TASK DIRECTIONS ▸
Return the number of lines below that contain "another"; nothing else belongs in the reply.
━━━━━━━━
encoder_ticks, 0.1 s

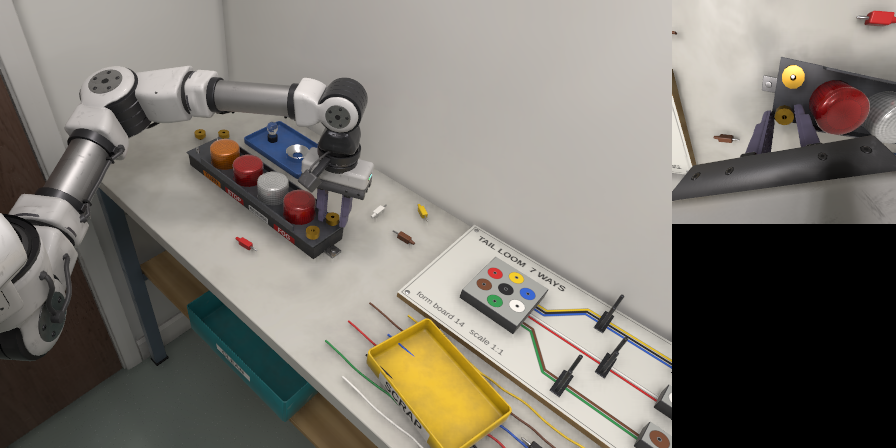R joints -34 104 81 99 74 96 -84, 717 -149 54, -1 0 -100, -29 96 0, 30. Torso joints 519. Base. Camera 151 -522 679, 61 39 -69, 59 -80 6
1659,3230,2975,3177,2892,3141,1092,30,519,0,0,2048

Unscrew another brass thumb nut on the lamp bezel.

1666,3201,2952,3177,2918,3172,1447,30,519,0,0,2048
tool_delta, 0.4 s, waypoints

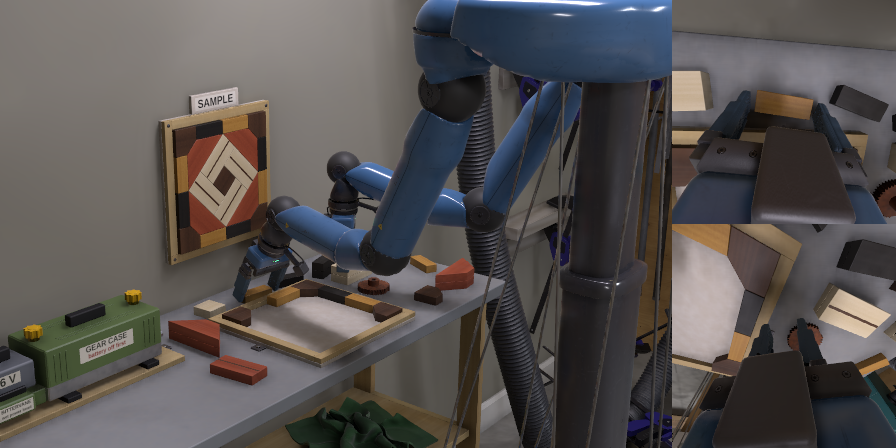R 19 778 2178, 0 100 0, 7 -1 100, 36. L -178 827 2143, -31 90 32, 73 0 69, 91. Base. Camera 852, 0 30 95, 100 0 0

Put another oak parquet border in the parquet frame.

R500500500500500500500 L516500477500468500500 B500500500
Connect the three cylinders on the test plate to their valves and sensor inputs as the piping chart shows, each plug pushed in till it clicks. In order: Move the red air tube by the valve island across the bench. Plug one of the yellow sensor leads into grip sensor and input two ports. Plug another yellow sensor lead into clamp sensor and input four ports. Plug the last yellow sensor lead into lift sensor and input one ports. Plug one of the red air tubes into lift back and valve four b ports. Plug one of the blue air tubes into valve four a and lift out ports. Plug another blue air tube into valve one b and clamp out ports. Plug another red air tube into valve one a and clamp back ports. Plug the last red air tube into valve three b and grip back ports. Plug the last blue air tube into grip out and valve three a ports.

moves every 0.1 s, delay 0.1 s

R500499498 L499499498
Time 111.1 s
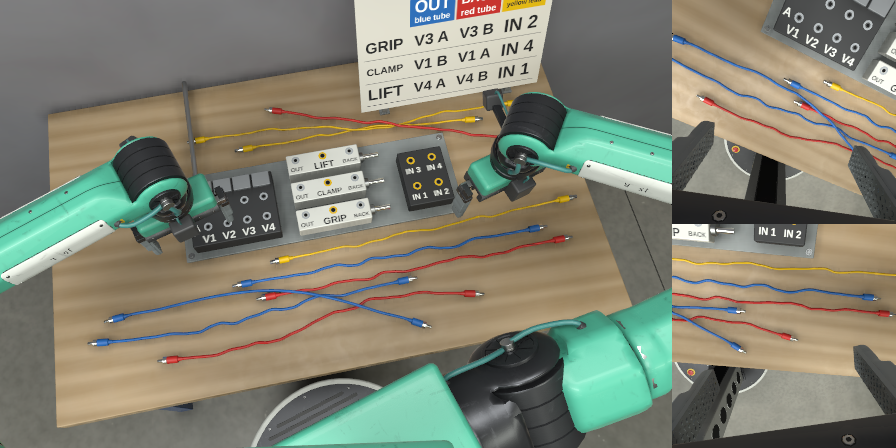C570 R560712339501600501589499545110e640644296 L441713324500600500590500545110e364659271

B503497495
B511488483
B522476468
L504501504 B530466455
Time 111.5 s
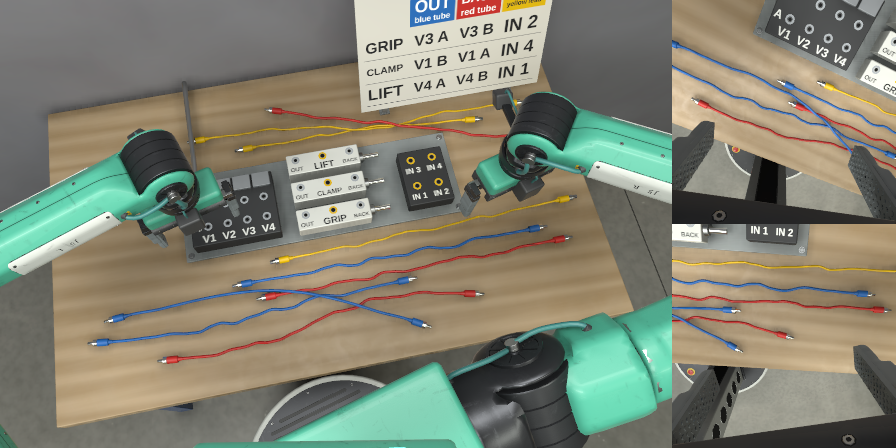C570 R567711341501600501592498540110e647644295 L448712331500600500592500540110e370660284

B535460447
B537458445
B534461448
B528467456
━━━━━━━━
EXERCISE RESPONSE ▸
3